In his last speech, Mario Draghi said that the policy conducted by the ECB right now (they are conducting a negative interest rates and QE policy) is working, but he asked for more time to see the results. Actually, the ECB is buying around 80 billion euros a month in order to try to increase inflation in the euro area while they keep interest rate in the negative area, that’s in the thin line between zero and negative growth. But, does this make sense? Is it enough to solve the problem?
We can see that part of the macroeconomic theory it’s being fulfilled, as the euro is weak, what in theory would boost exports and as a consequence, growth, but we’re not in a normal environment right now. There are major external forces affecting the EU, as the global economy is slowing down, and that makes the thing more difficult and not enough to solve the EU problem.
After 13 months of QE, and after having increased it quite since the first program conducted by the ECB, we have seen how inflation remained flat.
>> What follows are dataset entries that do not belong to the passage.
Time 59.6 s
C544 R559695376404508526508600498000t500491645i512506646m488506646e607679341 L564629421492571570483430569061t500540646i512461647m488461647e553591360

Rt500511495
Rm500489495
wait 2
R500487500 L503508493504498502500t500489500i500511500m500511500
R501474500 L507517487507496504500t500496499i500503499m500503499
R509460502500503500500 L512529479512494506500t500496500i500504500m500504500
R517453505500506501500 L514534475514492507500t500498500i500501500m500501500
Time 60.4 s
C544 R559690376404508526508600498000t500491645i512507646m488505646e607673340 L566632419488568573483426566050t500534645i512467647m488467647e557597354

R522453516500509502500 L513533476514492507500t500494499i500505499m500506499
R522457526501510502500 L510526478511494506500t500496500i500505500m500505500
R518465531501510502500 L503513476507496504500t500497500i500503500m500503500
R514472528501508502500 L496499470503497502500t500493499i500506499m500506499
The problem is, that despite the help of a low oil price, the Eurozone has not been able to grow at a stronger level in order to create inflation. That’s really dangerous, as deflation will hurt revenues and as a consequence, stocks are going to be hit and so wealth as well, what will create ‘a trap’ as spending is going to decrease.
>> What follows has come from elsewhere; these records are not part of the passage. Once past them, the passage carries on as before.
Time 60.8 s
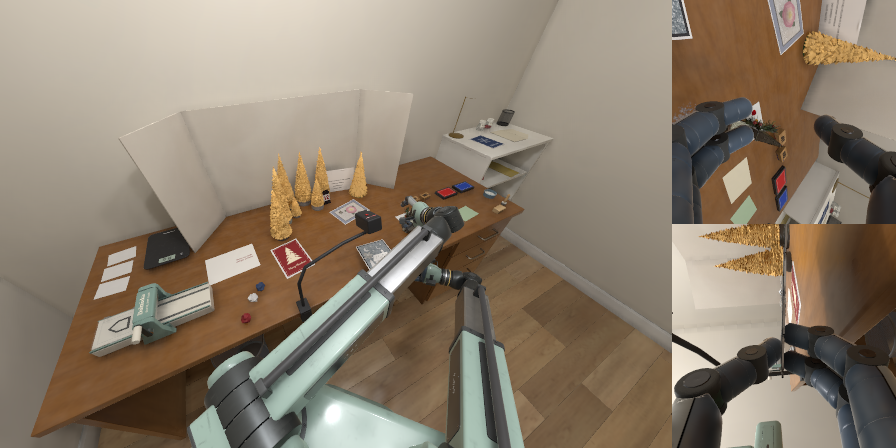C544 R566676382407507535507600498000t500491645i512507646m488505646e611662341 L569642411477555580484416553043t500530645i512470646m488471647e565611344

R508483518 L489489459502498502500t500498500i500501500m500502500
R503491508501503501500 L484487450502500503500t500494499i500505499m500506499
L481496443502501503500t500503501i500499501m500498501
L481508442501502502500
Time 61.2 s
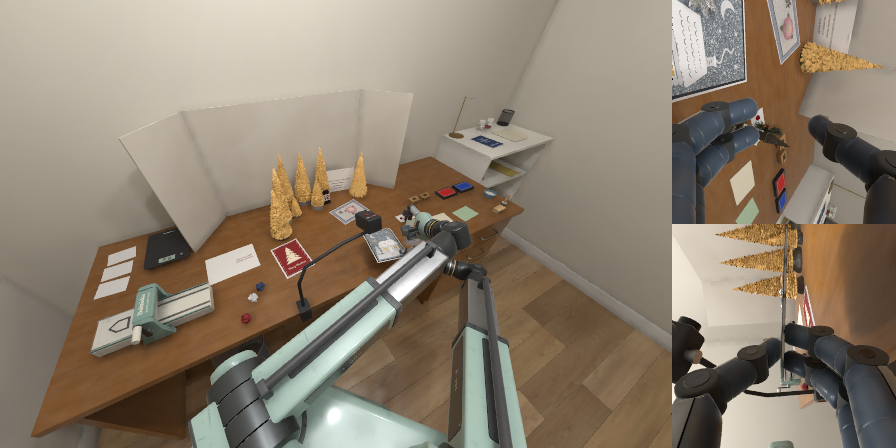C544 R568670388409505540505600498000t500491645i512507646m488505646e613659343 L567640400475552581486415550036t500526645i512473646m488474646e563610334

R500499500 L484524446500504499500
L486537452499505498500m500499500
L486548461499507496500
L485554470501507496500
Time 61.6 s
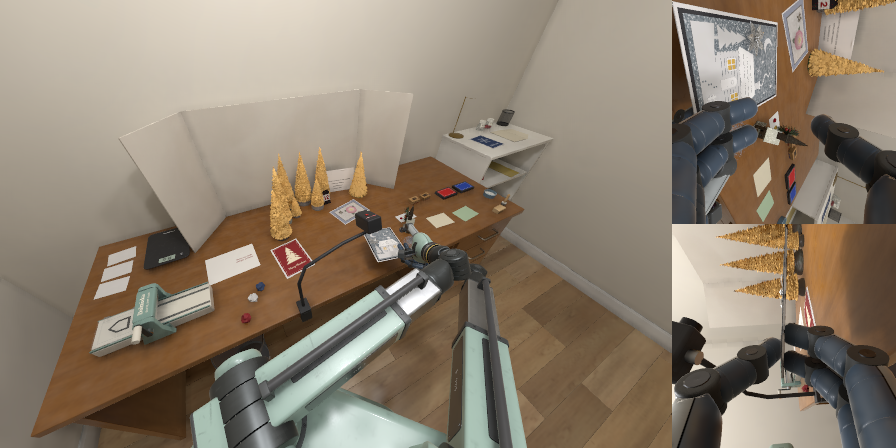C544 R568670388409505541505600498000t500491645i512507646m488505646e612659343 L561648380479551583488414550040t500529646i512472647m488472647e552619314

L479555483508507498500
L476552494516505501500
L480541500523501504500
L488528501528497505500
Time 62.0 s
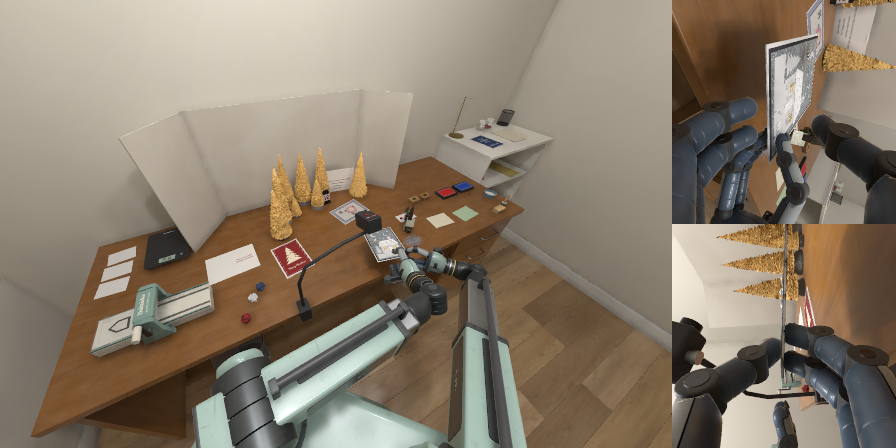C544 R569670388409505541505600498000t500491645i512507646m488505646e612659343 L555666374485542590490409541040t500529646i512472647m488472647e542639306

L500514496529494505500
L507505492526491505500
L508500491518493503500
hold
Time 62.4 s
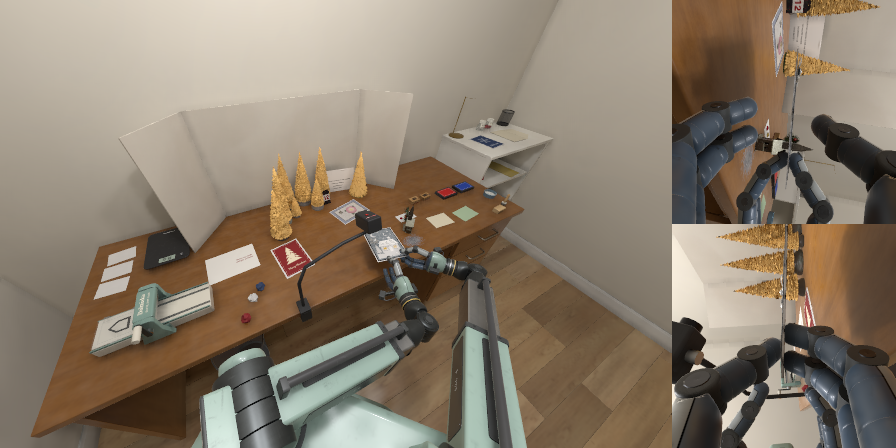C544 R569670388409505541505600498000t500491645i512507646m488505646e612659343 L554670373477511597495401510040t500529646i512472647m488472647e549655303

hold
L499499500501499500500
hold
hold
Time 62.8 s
In my opinion, helicopter monetary policy makes sense right now. We must remember that the ECB objective is to maintain inflation at around a 2%, and it seems that the are not able to do it alone using the traditional weapons. I think that Draghi should think about boosting spending and consumption from citizens, so that’s why I think that helicopter monetary policy is a good idea right now. At the end of the day, we must remember that internal consumption is key in the Eurozone when we talk about growth.
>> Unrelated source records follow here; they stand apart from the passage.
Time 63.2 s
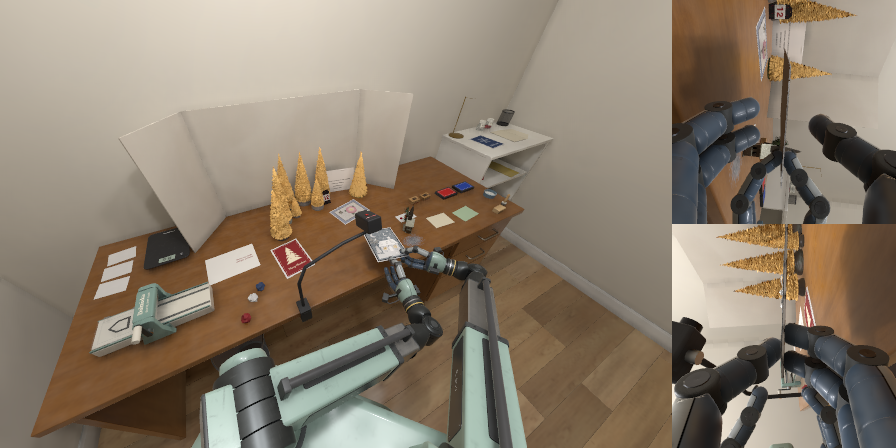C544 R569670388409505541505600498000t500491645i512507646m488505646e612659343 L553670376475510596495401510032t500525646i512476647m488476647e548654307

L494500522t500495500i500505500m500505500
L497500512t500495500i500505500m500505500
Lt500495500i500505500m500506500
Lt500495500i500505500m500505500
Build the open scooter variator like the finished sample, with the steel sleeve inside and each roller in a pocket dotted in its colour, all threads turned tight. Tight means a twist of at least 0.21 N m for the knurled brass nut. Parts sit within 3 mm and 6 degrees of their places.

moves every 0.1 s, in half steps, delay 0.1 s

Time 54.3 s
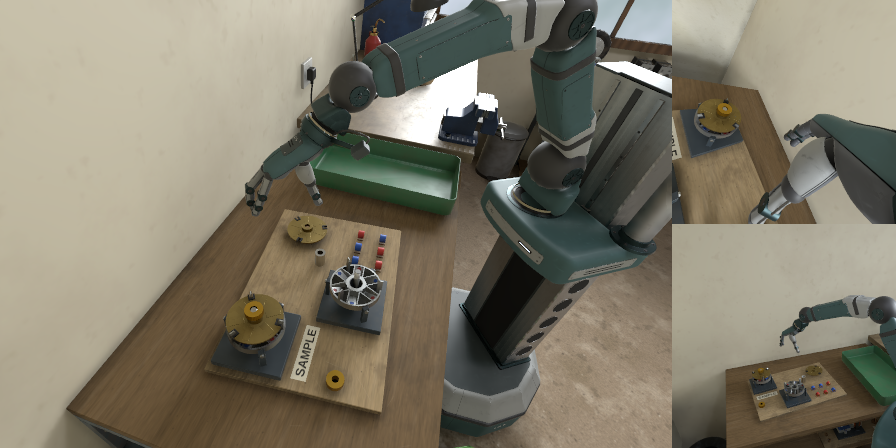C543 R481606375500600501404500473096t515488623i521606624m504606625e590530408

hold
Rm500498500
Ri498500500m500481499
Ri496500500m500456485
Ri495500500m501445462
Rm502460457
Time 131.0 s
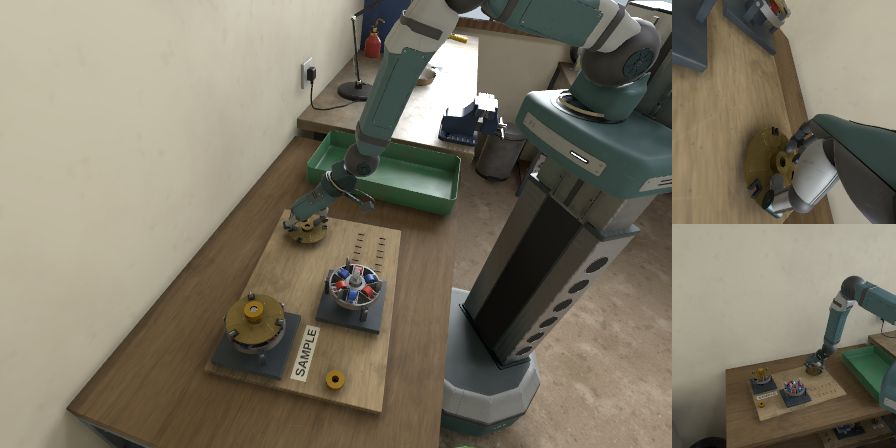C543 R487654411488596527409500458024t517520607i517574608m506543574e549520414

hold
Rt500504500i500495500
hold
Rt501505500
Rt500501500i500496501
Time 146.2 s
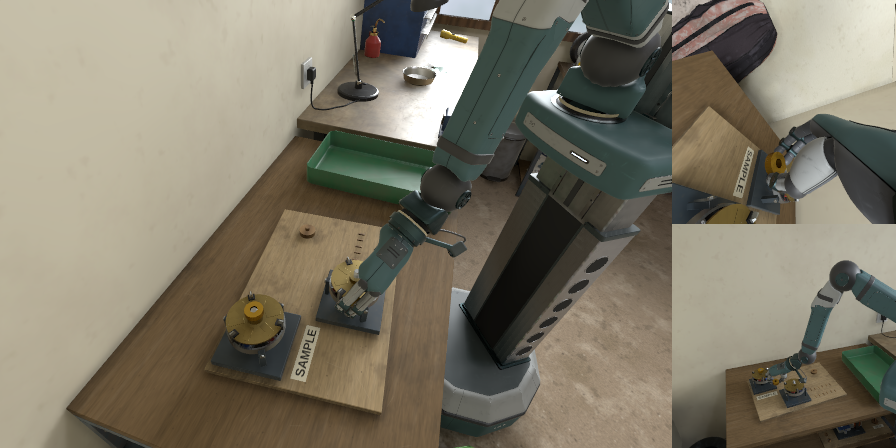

On the other hand, Draghi is facing this problem alone. The EU need structural and fiscal reforms in order to help that expansive monetary policy, but this seems to be a ‘dark zone’, as it seems that governments are not disposed to help at the moment.
For all those reasons, I think that European stocks have lost momentum and are not a good idea to invest in it until macroeconomic data show stronger growth or the ECB decides to change its mind (or governments decide to join the ECB and stimulate the economy via an expanding fiscal policy). We’ll also see during this year the impact of FX in earnings, what joint with all other forces can be a hard hit to European companies. But what worries me the most is the possibility of a stagnation in the European economy, what will happen in the mid term if things keep going like until now.